Bishop leaned in, the storm beginning to swirl again as his breath brushed my cheek. "Shay… I can't…"
His voice vibrated through me like thunder.
But I wasn't afraid of this storm. I embraced it. I craved it.
I reached up, curling my hand around his neck. "I know you're thinking about Calli, and I don't want to hurt her either, but I'm so sick and tired of pretending like this is just some stupid, schoolgirl crush."
My heart pounded hard, and Bishop's body practically pressed against mine. I had blood rushing to places I hadn't felt in a long time.
He inhaled long and deep through his nose. "I…"
Bang. Bang. Bang.
The door rattled behind me with the force of someone's fists. "Prez, I've got an update, and it's not great!" Blue called through the door.
"We'll continue this later," Bishop finally growled in my ear before he pulled back, my hand slipping from his neck before he put at least half the room between us.

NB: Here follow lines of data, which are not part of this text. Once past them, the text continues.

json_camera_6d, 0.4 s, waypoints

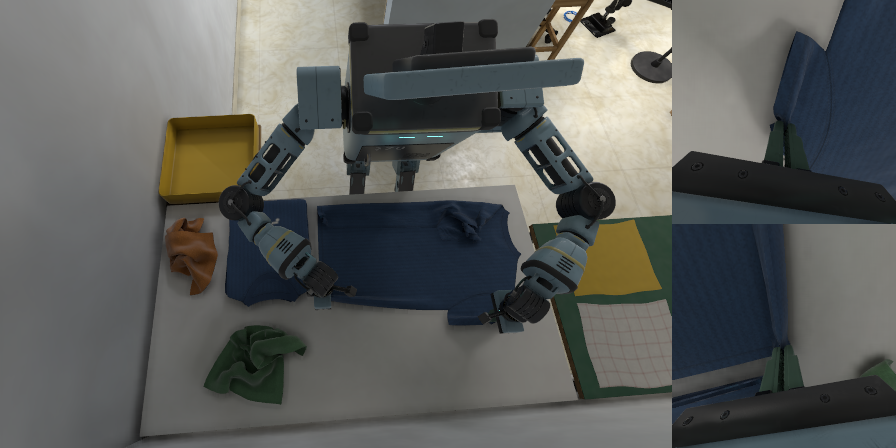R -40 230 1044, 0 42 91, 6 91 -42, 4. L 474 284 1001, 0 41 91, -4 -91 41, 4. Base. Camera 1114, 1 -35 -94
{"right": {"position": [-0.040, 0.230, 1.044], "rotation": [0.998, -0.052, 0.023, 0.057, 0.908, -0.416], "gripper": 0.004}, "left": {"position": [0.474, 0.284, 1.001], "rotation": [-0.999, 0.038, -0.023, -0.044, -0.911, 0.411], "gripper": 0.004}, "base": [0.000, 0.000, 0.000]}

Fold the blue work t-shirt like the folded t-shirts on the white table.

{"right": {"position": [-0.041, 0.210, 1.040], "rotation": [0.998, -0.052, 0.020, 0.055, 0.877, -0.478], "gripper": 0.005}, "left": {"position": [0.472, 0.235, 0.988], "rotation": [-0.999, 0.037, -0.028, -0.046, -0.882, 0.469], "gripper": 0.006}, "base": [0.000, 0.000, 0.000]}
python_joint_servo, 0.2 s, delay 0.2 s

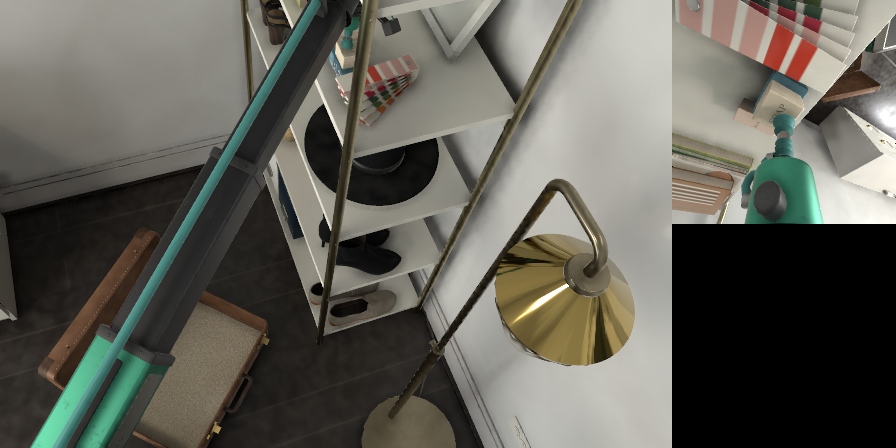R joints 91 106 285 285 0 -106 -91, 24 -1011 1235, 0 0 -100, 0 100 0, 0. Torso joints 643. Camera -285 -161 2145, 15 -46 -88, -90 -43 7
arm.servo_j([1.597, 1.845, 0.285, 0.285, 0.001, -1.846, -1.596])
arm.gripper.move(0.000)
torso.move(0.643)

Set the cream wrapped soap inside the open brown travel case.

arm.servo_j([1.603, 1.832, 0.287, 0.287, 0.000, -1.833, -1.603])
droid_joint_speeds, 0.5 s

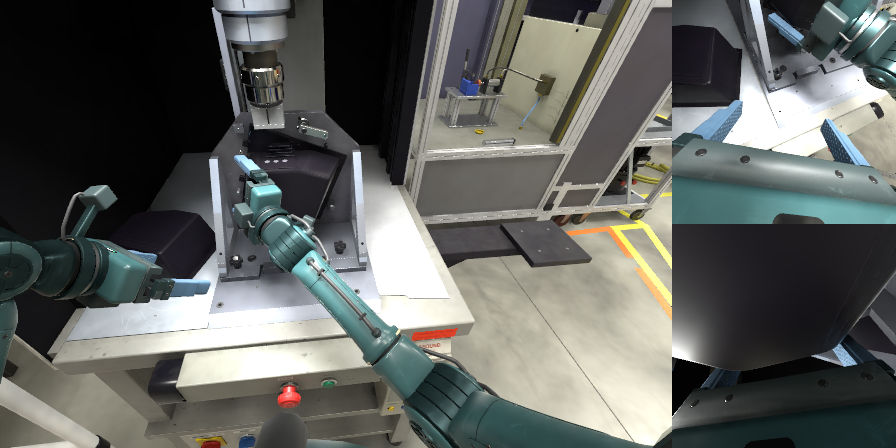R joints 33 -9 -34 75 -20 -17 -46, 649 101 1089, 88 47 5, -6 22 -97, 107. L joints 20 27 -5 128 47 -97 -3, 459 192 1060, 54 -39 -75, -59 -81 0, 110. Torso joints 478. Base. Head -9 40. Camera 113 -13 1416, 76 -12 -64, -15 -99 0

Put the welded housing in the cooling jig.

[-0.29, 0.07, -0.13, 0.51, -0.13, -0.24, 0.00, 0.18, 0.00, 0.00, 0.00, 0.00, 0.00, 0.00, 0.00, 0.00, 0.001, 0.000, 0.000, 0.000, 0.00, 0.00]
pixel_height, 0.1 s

I missed the heat of his body instantly, but he was right. This wasn't the right time for us to be arguing about this.
There was something else going on, and by the sound of Blue's voice, it was serious.
I paused for a breath first before I turned, grabbed the door handle, pulled it open, and stepped to the side.
Blue walked in with no emotion on his face, not even a twitch of a reaction to the thick tension in the room. "You were right. He sent someone straight to their apartment. Filled the place with bullets."
My mouth dropped open, and I caught myself, bracing my hand against the wall. "What… they… who…" I mumbled, not a single word making any kind of sense, while Bishop simply rolled his shoulders back, a deep frown etching itself into his brows.
"Grab a couple of the boys. We're gonna go see what the damage is," he ordered. "Is Hawk still around? I need him to make a phone call for me."
"I'll grab him," Blue answered, hurrying out of the room, the footfalls from his heavy boots echoing down the hall.
I rushed over to the sofa, reaching for my bag. "I'll follo—"
Bishop grabbed my arm, holding me captive. "No, you're going to stay here."
I tore out of his grasp. "Why?"
"Because at least the clubhouse is fucking bulletproof…" he said sternly before lowering his voice and adding, "… and we haven't finished this discussion yet."
With that, he was out the door, and I couldn't even muster the energy to chase him. Instead, I collapsed onto the sofa, sucking in a sharp breath when my ribs twisted a little too much. "Goddammit," I cursed before barking out a laugh. "How the hell did I get here today?"
No sleep.
A fistfight with a human trafficker.
Admitted my feelings for my best friend's dad.
Barely escaped death by being here instead of at my apartment, which was exactly what I was complaining about just a few minutes ago, thinking Bishop was out of his mind.
I needed sleep. A lot of fucking sleep.